Purpose Of The Study
- To propose a robust fake news detection framework using a transformer-based architecture.
- To enhance the Bidirectional Encoder Representations from Transformers (BERT) model with progressive training.
- To improve the automated identification of linguistic indicators differentiating real news from fake news.
Main Methods
- Developed a fake news detection framework utilizing a transformer-based architecture.
- Applied and enhanced the Bidirectional Encoder Representations from Transformers (BERT) model.
- Implemented a progressive training methodology for incremental learning.
- Evaluated the framework on the large-scale WELFake dataset (72,134 articles).
Main Results
- The enhanced BERT framework achieved high performance metrics: 95.3% accuracy, 0.953 F1-score, 0.952 precision, and 0.954 recall.
- The model demonstrated superior performance compared to traditional machine learning classifiers.
- The approach significantly outperformed other standard transformer-based implementations.
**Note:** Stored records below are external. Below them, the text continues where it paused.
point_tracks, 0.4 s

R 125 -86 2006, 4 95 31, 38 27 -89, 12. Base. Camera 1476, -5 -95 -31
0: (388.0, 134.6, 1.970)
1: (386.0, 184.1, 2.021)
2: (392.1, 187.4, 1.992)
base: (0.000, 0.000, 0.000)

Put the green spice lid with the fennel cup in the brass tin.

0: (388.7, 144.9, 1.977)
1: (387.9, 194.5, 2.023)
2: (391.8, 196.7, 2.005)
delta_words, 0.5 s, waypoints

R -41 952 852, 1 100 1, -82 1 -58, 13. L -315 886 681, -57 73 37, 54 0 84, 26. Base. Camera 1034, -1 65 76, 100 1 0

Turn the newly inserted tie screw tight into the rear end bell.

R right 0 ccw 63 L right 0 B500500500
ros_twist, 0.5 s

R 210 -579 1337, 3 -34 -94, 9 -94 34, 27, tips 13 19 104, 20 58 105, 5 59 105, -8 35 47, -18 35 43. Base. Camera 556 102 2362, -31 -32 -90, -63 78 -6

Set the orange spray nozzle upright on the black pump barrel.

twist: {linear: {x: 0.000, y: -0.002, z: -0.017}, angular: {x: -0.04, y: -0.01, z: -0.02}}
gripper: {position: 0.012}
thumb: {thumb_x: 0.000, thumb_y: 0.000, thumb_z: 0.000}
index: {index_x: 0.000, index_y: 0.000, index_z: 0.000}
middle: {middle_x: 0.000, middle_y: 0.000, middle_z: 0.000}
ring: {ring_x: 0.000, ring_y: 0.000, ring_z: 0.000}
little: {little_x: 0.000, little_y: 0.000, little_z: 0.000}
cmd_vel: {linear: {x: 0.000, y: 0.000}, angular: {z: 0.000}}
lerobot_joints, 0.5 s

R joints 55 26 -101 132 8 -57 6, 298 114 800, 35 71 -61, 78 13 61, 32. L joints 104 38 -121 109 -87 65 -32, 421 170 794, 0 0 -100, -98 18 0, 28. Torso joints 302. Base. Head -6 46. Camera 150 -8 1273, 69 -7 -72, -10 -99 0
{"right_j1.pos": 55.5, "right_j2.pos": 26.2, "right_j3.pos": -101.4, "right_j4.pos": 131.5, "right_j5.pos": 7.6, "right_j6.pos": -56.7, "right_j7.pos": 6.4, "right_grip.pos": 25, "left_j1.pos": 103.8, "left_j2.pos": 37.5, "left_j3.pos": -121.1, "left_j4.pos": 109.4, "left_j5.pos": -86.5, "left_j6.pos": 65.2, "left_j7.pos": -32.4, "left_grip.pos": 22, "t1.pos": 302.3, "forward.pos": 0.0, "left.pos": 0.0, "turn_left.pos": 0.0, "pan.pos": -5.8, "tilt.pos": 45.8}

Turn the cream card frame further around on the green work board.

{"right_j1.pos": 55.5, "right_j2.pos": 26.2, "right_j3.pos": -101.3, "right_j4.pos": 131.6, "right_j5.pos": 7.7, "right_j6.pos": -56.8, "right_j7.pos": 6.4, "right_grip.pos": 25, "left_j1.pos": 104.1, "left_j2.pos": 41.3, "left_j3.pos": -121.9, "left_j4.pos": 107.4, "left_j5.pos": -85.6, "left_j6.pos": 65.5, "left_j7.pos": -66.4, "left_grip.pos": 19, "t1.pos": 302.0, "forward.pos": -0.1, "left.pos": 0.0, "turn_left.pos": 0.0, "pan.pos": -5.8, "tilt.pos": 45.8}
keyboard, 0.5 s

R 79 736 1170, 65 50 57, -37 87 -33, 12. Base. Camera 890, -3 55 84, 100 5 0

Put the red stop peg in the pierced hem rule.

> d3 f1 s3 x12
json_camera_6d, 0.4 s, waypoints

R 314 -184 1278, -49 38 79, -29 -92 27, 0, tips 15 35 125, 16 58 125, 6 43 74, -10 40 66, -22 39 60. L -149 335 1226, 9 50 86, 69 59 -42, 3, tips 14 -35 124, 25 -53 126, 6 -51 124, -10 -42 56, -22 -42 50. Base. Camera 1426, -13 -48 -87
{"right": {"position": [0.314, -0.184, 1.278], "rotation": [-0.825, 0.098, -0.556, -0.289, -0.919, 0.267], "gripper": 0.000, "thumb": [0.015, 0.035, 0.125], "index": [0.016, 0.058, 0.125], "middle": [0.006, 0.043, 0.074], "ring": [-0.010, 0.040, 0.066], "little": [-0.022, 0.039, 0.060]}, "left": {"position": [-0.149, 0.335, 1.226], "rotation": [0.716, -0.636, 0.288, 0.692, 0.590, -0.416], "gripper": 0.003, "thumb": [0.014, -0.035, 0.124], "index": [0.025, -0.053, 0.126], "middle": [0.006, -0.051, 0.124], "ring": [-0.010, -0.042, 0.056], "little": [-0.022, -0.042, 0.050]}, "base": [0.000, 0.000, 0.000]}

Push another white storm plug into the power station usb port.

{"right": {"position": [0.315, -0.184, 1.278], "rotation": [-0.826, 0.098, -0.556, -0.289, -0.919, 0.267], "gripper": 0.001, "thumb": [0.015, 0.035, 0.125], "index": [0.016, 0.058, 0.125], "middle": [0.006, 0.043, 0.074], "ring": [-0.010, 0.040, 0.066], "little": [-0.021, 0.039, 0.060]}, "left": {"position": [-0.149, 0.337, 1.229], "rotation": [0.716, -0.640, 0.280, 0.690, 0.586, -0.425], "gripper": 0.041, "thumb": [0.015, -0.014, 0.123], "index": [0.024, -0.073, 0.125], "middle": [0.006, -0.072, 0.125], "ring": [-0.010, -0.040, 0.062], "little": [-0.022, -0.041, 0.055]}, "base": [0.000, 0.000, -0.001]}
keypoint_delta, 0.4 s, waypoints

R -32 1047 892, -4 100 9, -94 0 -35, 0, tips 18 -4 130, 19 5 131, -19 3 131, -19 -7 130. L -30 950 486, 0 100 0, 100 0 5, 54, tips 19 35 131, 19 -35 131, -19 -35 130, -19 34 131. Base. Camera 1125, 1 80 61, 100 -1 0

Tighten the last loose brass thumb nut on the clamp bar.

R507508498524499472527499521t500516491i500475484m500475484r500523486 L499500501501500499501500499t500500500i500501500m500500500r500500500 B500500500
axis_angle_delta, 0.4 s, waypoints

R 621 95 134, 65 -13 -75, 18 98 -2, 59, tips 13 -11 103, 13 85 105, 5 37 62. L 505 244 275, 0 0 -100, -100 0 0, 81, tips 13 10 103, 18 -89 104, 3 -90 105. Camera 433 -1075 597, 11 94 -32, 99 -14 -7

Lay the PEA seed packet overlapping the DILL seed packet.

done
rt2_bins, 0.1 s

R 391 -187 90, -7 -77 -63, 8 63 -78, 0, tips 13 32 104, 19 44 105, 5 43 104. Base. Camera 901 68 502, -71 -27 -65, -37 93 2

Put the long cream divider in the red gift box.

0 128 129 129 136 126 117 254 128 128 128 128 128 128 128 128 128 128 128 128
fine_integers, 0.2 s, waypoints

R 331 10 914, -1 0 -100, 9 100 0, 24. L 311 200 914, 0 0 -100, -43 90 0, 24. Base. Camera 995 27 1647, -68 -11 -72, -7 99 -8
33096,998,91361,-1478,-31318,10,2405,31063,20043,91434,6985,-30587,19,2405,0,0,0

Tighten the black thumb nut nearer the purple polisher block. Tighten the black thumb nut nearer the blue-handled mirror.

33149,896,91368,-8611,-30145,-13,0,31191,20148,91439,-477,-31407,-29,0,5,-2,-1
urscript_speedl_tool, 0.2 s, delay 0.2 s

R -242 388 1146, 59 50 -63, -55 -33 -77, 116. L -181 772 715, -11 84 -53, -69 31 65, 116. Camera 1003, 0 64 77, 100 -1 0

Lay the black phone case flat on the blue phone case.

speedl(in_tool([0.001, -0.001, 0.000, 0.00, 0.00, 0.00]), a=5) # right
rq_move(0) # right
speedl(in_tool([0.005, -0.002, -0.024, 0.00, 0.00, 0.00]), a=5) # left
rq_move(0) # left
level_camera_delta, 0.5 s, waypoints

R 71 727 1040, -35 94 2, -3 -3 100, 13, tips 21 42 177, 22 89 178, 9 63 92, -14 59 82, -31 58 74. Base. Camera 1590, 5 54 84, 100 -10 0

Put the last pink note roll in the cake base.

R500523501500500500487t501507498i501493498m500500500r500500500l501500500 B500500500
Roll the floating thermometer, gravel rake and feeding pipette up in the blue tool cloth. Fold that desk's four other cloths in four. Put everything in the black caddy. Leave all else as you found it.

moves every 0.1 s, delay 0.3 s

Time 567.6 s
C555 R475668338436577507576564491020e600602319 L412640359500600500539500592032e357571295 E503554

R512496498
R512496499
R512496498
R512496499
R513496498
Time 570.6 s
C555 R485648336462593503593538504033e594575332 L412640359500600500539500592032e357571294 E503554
- The progressive training effectively captured complex contextual dependencies in text.
Conclusions
- The enhanced BERT framework presents a powerful and scalable solution for fake news detection.
- The progressive training methodology enhances the model's ability to discern subtle linguistic differences.
- This approach offers a significant advancement in the automated fight against digital misinformation.
- The findings highlight the potential of advanced transformer models in maintaining information integrity.